The Shaximiao Formation has produced mainly sauropods, but has also held numerous other dinosaur types, such as theropods and stegosaurians amongst others. In total, over 8,000 pieces of bone have been unearthed from the area - amounting to nearly 40 tonnes. The site was unknown until the early 1970s, when a Chinese gas company unearthed Gasosaurus in 1972. It would be the first of the many dinosaurs to be uncovered from the area. Most specimens found are held at the Zigong Dinosaur Museum which has been placed on the area during the mid-1980s.

The site is currently a frequented "dinosaur-quarry", but the Shaximiao Formation once hosted a lush forest, evidenced by fossilised wood found alongside the dinosaur remains. Paleontologists speculate that the area also had a lake that was fed by a large river. Dinosaur remains would have been swept toward the lake over millions of years, thus accounting for the hundreds of specimens found. Based on biostratigraphy, the Lower Shaximiao Formation has been usually seen to date to 168 to 161 million years old, between the Bathonian to Callovian stages of the Mid Jurassic, while the Upper Shaximiao was thought to be Oxfordian in age. A paper by Wang et al. (2018), (recalibrated dates reported in Moore et al. (2020)), reported a zircon U-Pb age of 160.4 ± 0.4 mya for the lower part of the Shaximiao Formation, suggesting that the Shaximiao Formation is younger than previously thought. Contradicting this, U-Pb dates from a tuff bed supports traditional Middle Jurassic age for the lower part of the formation, with an average age of around 166.0 ± 1.5 Ma.
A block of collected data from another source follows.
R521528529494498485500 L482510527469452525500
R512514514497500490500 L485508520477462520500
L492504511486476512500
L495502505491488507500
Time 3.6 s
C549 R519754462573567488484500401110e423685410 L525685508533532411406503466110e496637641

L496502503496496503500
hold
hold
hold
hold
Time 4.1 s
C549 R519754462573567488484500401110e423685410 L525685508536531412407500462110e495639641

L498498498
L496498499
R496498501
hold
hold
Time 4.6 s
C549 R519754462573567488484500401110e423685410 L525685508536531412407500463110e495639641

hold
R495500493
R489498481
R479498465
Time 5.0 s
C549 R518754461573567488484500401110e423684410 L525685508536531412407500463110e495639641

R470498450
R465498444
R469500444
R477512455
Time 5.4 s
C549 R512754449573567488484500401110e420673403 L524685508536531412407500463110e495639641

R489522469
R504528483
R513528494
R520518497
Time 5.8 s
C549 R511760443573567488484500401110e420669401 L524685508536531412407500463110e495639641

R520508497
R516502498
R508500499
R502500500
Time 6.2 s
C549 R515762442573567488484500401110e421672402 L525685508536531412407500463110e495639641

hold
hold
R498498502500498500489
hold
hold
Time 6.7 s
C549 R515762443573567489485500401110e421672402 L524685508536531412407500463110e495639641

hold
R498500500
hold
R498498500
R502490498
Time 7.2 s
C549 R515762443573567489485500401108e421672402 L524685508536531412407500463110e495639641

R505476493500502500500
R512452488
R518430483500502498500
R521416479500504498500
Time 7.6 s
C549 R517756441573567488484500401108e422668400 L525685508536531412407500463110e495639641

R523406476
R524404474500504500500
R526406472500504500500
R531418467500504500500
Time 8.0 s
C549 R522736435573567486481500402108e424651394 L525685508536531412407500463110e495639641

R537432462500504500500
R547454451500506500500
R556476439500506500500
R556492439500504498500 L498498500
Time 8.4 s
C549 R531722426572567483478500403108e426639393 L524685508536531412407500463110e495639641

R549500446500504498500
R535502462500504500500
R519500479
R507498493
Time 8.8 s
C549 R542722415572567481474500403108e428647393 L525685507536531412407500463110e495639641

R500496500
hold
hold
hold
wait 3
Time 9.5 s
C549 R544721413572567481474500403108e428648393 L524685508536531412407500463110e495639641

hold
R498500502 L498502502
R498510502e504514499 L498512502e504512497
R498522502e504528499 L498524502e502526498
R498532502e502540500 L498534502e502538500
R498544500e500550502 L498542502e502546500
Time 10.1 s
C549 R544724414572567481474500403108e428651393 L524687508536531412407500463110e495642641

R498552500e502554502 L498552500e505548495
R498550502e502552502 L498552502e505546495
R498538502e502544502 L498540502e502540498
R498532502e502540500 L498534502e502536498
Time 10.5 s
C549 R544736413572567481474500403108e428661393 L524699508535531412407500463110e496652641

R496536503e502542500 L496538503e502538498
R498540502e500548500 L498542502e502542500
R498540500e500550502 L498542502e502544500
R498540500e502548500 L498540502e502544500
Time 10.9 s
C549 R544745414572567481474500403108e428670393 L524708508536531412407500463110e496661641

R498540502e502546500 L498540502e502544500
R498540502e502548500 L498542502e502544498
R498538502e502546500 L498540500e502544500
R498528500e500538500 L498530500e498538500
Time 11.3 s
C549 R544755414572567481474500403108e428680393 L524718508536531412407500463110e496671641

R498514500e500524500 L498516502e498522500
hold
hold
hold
The top of the Shaximiao Formation has been believed to be the end of the Tithonian age.

== Dong Zhiming's research ==
The paleontologist who has made the largest contribution to the formation and its excavation is Dong Zhiming. He first examined the formation in 1975, after bone fragments were found embedded in rock from the area. The site was being demolished to make way for both a natural gas field facility and a vehicle park when Dong first saw the area. Amongst the extensive clearings, Dong found numerous bone fragments which were exposed.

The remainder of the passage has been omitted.